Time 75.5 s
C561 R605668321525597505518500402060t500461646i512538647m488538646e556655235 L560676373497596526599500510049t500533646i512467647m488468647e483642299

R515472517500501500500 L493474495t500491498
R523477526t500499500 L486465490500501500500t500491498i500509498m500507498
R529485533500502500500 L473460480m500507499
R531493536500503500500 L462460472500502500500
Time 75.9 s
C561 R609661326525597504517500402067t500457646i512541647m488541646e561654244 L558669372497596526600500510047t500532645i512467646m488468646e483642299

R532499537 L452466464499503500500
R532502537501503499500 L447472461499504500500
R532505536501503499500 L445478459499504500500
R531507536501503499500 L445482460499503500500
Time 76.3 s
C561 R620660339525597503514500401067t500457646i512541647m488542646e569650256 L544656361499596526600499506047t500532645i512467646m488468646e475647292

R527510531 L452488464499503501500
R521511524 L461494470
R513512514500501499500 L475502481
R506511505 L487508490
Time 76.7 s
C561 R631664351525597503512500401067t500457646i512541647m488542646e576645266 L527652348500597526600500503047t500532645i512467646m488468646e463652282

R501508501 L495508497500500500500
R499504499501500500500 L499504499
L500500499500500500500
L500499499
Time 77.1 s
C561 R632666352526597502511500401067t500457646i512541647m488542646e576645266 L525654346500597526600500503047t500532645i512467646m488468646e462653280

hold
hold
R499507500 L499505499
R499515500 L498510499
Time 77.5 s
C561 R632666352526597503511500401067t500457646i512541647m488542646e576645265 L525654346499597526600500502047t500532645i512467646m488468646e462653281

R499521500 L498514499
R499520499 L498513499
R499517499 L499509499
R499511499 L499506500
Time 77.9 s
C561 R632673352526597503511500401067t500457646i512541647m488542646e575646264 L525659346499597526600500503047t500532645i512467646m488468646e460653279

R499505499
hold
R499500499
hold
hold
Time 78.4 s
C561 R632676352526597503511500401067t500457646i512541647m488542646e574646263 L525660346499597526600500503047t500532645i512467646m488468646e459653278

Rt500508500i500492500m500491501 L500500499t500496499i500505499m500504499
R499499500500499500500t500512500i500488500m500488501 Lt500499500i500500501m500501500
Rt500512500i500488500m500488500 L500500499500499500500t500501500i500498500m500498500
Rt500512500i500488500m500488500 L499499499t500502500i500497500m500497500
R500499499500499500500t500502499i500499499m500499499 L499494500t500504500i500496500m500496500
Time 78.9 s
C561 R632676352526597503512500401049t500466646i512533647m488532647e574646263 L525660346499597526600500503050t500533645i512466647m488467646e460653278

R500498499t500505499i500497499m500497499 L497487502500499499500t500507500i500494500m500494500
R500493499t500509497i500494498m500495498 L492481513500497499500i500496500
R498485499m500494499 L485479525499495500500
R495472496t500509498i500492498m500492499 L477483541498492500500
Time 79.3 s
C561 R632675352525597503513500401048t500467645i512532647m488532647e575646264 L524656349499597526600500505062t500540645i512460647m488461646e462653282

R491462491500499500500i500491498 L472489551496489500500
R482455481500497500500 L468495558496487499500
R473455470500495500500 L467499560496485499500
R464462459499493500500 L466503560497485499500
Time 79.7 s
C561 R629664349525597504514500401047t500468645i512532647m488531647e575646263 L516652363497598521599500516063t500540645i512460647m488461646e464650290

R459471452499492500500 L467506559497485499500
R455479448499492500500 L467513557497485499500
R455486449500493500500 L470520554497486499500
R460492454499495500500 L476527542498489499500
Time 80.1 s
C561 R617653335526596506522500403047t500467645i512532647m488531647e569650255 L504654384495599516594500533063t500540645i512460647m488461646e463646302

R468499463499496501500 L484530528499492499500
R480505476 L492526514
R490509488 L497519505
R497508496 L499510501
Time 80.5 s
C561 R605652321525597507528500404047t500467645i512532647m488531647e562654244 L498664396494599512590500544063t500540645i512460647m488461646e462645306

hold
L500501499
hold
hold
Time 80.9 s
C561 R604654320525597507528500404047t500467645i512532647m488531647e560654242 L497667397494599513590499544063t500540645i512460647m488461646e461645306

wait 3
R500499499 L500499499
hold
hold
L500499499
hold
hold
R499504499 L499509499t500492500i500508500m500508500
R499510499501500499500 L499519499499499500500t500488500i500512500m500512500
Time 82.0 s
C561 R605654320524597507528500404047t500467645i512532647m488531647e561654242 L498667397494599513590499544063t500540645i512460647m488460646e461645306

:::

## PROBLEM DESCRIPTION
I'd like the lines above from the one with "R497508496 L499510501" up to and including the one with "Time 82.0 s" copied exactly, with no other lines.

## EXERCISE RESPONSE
R497508496 L499510501
Time 80.5 s
C561 R605652321525597507528500404047t500467645i512532647m488531647e562654244 L498664396494599512590500544063t500540645i512460647m488461646e462645306

hold
L500501499
hold
hold
Time 80.9 s
C561 R604654320525597507528500404047t500467645i512532647m488531647e560654242 L497667397494599513590499544063t500540645i512460647m488461646e461645306

wait 3
R500499499 L500499499
hold
hold
L500499499
hold
hold
R499504499 L499509499t500492500i500508500m500508500
R499510499501500499500 L499519499499499500500t500488500i500512500m500512500
Time 82.0 s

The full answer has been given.